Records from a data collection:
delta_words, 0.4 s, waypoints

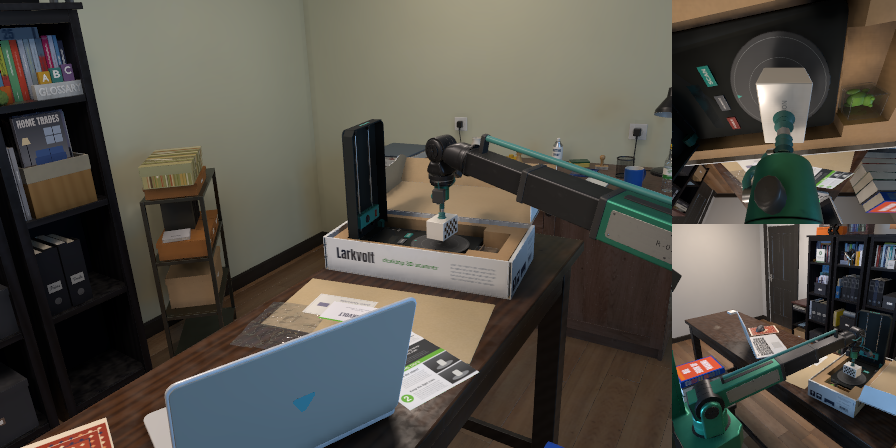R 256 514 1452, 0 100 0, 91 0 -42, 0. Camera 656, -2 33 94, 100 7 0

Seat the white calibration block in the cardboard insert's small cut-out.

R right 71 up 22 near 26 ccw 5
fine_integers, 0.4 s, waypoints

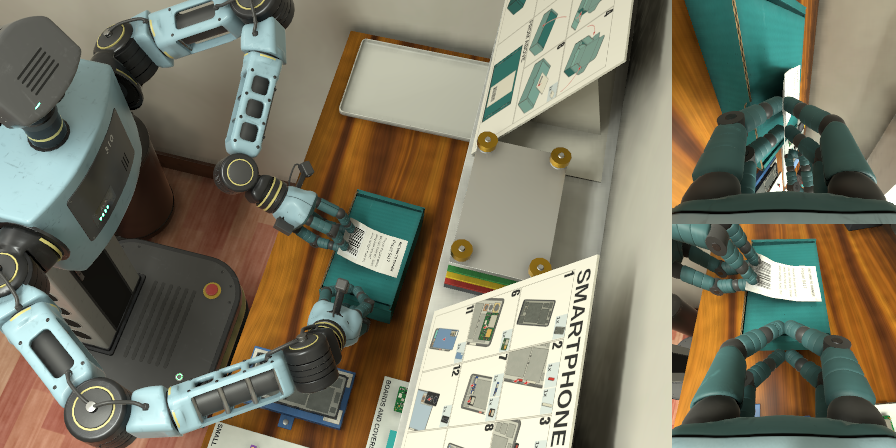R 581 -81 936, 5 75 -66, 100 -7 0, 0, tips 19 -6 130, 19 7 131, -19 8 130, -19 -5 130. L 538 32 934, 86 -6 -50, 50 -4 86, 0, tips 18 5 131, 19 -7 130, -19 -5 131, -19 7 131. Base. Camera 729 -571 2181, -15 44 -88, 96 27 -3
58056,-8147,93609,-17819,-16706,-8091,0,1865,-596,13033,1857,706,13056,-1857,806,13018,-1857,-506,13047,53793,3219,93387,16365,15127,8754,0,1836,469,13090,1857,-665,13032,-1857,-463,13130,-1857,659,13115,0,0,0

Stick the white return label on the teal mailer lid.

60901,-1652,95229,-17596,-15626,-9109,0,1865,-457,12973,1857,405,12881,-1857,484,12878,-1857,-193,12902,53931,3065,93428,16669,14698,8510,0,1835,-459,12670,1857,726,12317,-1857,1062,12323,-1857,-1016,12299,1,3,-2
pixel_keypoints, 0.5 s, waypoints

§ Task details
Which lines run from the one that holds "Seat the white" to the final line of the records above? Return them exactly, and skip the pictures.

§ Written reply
Seat the white calibration block in the cardboard insert's small cut-out.

R right 71 up 22 near 26 ccw 5
fine_integers, 0.4 s, waypoints

R 581 -81 936, 5 75 -66, 100 -7 0, 0, tips 19 -6 130, 19 7 131, -19 8 130, -19 -5 130. L 538 32 934, 86 -6 -50, 50 -4 86, 0, tips 18 5 131, 19 -7 130, -19 -5 131, -19 7 131. Base. Camera 729 -571 2181, -15 44 -88, 96 27 -3
58056,-8147,93609,-17819,-16706,-8091,0,1865,-596,13033,1857,706,13056,-1857,806,13018,-1857,-506,13047,53793,3219,93387,16365,15127,8754,0,1836,469,13090,1857,-665,13032,-1857,-463,13130,-1857,659,13115,0,0,0

Stick the white return label on the teal mailer lid.

60901,-1652,95229,-17596,-15626,-9109,0,1865,-457,12973,1857,405,12881,-1857,484,12878,-1857,-193,12902,53931,3065,93428,16669,14698,8510,0,1835,-459,12670,1857,726,12317,-1857,1062,12323,-1857,-1016,12299,1,3,-2
pixel_keypoints, 0.5 s, waypoints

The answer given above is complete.